Efficiency & Scalability

  • Mixture-of-experts for multimodal systems
  • Efficient long-context modeling (video, multi-image, dialogue)
  • Compression, distillation, and deployment
VI

Applications

  • Embodied and robotic systems
  • Medical and scientific imaging
  • Remote sensing and industrial vision
  • Creative and interactive content systems
03

Submission & Reviewing

Prepare manuscripts according to the IJCV Submission Guidelines and select the article type “SI: Multimodal Unified Comprehension and Generation.” All papers are peer-reviewed following IJCV procedures by at least three independent reviewers.

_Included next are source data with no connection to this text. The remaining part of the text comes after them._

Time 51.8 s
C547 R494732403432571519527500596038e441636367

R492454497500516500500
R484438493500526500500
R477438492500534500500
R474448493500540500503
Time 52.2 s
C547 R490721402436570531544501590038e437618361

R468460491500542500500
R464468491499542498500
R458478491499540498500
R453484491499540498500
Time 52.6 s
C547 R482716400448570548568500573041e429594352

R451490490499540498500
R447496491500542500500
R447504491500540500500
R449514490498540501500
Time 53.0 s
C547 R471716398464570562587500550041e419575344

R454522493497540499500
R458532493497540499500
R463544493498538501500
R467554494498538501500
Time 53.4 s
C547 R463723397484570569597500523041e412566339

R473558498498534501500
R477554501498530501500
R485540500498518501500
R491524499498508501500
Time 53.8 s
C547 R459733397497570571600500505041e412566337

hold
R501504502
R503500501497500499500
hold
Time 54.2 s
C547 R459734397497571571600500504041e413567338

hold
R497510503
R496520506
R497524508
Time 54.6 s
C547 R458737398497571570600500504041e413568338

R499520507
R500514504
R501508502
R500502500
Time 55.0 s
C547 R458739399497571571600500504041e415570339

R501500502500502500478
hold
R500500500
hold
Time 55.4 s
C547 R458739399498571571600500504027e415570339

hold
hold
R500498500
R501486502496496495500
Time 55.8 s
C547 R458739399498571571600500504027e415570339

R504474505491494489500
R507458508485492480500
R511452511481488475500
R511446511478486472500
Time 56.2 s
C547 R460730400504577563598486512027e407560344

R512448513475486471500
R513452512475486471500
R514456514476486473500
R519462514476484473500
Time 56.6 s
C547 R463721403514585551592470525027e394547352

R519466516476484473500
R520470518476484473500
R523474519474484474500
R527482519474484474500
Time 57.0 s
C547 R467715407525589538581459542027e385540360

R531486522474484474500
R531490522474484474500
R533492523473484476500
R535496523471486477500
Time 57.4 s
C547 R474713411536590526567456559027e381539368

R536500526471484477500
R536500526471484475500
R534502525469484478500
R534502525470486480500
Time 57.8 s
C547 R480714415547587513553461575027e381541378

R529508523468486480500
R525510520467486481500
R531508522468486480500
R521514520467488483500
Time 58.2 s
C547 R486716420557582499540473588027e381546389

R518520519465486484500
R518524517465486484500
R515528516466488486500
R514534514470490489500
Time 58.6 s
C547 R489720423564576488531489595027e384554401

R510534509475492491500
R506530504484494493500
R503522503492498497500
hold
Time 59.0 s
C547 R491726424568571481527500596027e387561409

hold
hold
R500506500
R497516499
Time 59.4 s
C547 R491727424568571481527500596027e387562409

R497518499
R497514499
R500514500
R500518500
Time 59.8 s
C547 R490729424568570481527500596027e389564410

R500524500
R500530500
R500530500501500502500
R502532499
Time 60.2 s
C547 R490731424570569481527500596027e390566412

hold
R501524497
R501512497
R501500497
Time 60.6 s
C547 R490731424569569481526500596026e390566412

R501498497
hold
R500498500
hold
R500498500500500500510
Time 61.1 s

Manuscripts must not be published or under review elsewhere. Submissions should demonstrate, in a cover letter, their relationship to the topic of this Special Issue. Papers receiving a Major Revision should be resubmitted within 3 months; Minor Revision within 1 month, with a detailed response to reviewers.

04

Important Dates

Time remaining until submission deadline

Days
:
Hours
:
Minutes
:
Seconds

The submission deadline has passed.

  1. 1 November 2026 Manuscript submission deadline
  2. 1 February 2027 First review notification
  3. 15 March 2027 Revised manuscript submission
  4. 1 May 2027 Final review notification
  5. May / June 2027 Special Issue publication

All deadlines are Anywhere on Earth (AOE, UTC−12).

05

Guest Editors

Mike Zheng Shou

National University of Singapore

Homepage ↗
06

FAQ

How and where do I submit?

Submit through the IJCV Editorial Manager and select the article type “SI: Multimodal Unified Comprehension and Generation.” Follow the standard IJCV author guidelines.

Is my paper a good fit for this Special Issue?

If your work advances unified multimodal architectures, training and alignment, reasoning and controllability, evaluation, efficiency, or applications — see the Aims & Scope above — it is likely in scope. When in doubt, contact the guest editors.

Will you accept conference extensions?

Yes. Conference-based extended papers are expected to have a minimum of 30% additional scientific contribution — for example, new or improved algorithms or analysis, new experiments, or qualitative/quantitative comparisons. As long as it is noted in the submission that the paper is extended from a conference paper, these should be fine.

Do I need to wait until the deadline to submit my paper?

No. You are welcome to submit your manuscript at any time before the deadline. Once your submission is received, we will initiate the review process as soon as possible.

What are the revision timelines?

Papers with a Major Revision decision should be resubmitted within 3 months; Minor Revision within 1 month. Revised submissions must include a detailed response to reviewers.